Uno studio Usa conferma: quando il cibo ci viene presentato con caratteristiche salutari, ci autoinganniamo sulla sua “pesantezza”. Così il senso di sazietà ne risente
Più ce lo spacciano come salutare, più tendiamo a mangiarne. C’è poco da fare. Lo racconta uno studio, firmato dalla McCombs School of Business dell’università del Texas, secondo il quale le persone tendono a ordinare o acquistare porzioni di cibo sempre più abbondanti in certe circostanze specifiche. Quando, cioè, quei prodotti vengono etichettati come “salutari”. Con tutte le declinazioni del caso, da bio a senza grassi e chi più ne ha più ne elenchi.
L’indagine
Stando all’indagine, pubblicata sul Journal of the Association for Consumer Research, tendiamo a mangiare o comprarne di più perché siamo più o meno convinti che ci “riempia di meno”. Insomma, la folle equazione che faremmo è all’incirca la seguente: se è salutare significa che possono ingurgitarne di più. E quindi lo faccio.
“È abbastanza ironico – racconta Jacob Suher, uno degli autori – più finiscono in circolazione cibi etichettati come salutari più alimentiamo l’emergenza obesità invece di combatterla”. Un po’ meno danni sembrano farli anche altre indicazioni sugli elementi nutrizionali: ci guiderebbero a consumare un po’ meno. O meglio, a sentirci rapidamente pieni. Secondo l’esperta Joy Dubost, portavoce dell’Academy of Nutrition and Dietetics statunitense, lo studio mostra chiaramente il potere dell’inconscio nel disegnare le abitudini alimentari.
“Le specifiche percezioni del cibo assunto possono variare e di molto in base a come l’organismo risponde – aggiunge Dubost – chiaramente abbiamo bisogno di curare sia l’inconscio che lo stato di consapevolezza quando confezioniamo messaggi sul grado salutistico degli alimenti”.
Le fasi della ricerca
La ricerca, articolata in tre fasi, ha rivelato che le persone collegano i cibi non particolarmente salutistici alla sensazione di sentirsi rapidamente sazi.
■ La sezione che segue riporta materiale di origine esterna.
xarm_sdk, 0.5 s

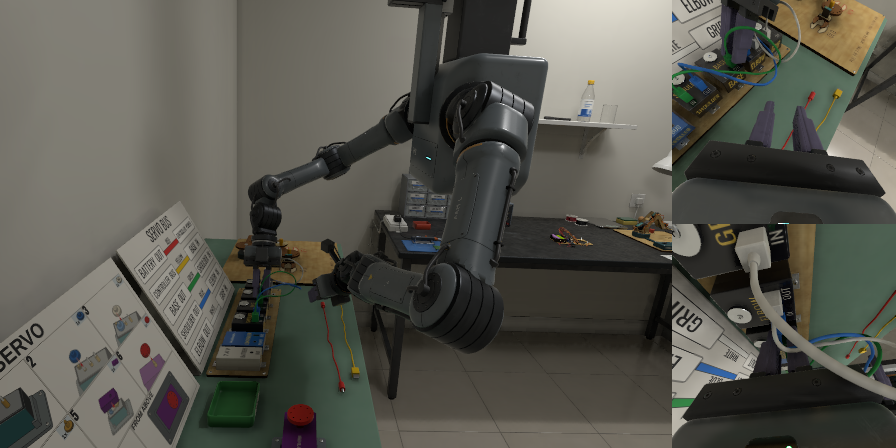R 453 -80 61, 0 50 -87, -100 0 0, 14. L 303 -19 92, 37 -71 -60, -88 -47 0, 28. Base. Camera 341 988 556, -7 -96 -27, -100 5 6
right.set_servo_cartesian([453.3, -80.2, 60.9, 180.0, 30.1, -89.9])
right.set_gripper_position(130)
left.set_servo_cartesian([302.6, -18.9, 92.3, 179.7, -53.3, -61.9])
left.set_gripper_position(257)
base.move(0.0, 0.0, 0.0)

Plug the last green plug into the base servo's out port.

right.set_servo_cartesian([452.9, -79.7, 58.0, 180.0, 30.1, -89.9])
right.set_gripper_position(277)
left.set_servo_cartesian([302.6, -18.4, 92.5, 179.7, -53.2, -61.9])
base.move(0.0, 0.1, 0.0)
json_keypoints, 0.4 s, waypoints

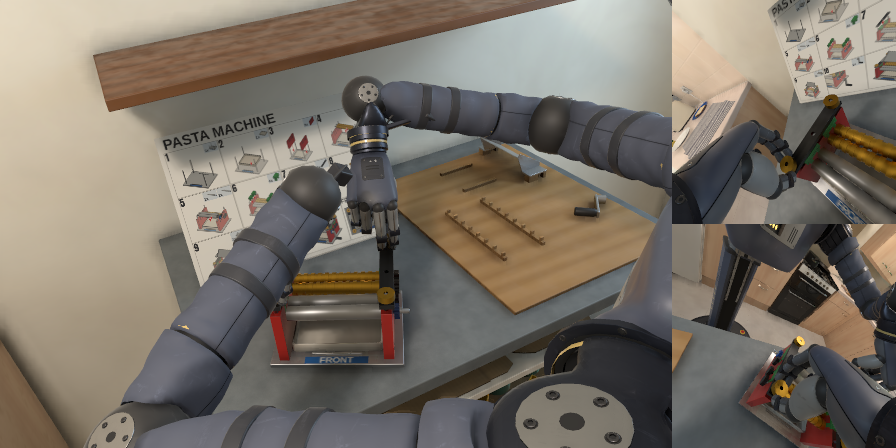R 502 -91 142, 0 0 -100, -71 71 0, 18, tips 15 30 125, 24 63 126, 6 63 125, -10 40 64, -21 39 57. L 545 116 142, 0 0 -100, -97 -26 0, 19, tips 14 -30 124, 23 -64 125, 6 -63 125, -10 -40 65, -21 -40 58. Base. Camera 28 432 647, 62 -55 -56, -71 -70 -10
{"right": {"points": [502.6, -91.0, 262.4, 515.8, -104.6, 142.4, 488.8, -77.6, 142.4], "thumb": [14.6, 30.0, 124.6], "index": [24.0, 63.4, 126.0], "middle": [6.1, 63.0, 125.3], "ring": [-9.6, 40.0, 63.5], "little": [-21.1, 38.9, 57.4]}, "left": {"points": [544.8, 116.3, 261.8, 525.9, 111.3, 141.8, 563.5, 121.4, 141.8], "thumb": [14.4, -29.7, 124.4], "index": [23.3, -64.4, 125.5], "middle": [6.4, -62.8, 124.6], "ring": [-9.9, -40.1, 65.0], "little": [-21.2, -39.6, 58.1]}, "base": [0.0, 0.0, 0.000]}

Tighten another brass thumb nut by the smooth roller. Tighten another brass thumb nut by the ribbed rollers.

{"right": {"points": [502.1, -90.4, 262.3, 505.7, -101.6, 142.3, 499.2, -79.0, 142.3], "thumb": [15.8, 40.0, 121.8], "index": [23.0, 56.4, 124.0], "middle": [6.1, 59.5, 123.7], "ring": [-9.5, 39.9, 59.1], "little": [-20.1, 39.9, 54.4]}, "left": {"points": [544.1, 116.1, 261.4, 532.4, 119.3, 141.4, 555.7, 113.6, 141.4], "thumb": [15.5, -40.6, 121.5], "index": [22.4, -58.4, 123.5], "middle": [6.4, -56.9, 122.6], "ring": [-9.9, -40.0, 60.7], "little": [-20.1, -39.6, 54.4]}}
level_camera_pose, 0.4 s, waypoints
I volontari hanno inoltre ordinato di più e mangiato dunque di più quando è stato comunicato loro che il cibo in questione era invece contraddistinto da qualche particolare caratteristica. Un altro gruppo, quello degli studenti a cui non è stato invece comunicato nulla, si è regolato evitando di servirsi ulteriormente.
Nello specifico, la prima tranche dello studio è sta condotta su 50 studenti di college. Hanno dovuto guardare immagini di cibi salutistici e di alimenti per così dire “normali” procedendo in seguito con un’associazione di sensazioni e parole. In una seconda fase si è passati sul campo, anzi sul piatto: sono stati misurati i livelli di appetito di 40 diversi studenti dopo aver mangiato un biscotto etichettato come a turno come salutistico o meno. I biscotti ovviamente erano sempre gli stessi e proprio in quella situazione si è verificato il cambio d’atteggiamento descritto sopra. Stesso esito dell’ultima fase dell’esperimento che ha riguardato 70 persone alle prese con delle ciotole di popcorn più o meno salutari da ordinare a piacimento.
Il potere dell’inconscio
L’aspetto divertente della parola “salutistico” e presumibilmente di molte delle sue varianti è che anche chi razionalmente non si è detto d’accordo sul fatto che siano meno pesanti di cibi normali poi, alle prese con un’ordinazione così mascherata, non ha resistito. Come? Ovvio: ne ha chiesto di più. Rimangono molti approfondimenti da fare su gruppi diversi di popolazione, dagli anziani agli obesi, per capire se le reazioni siano le stesse.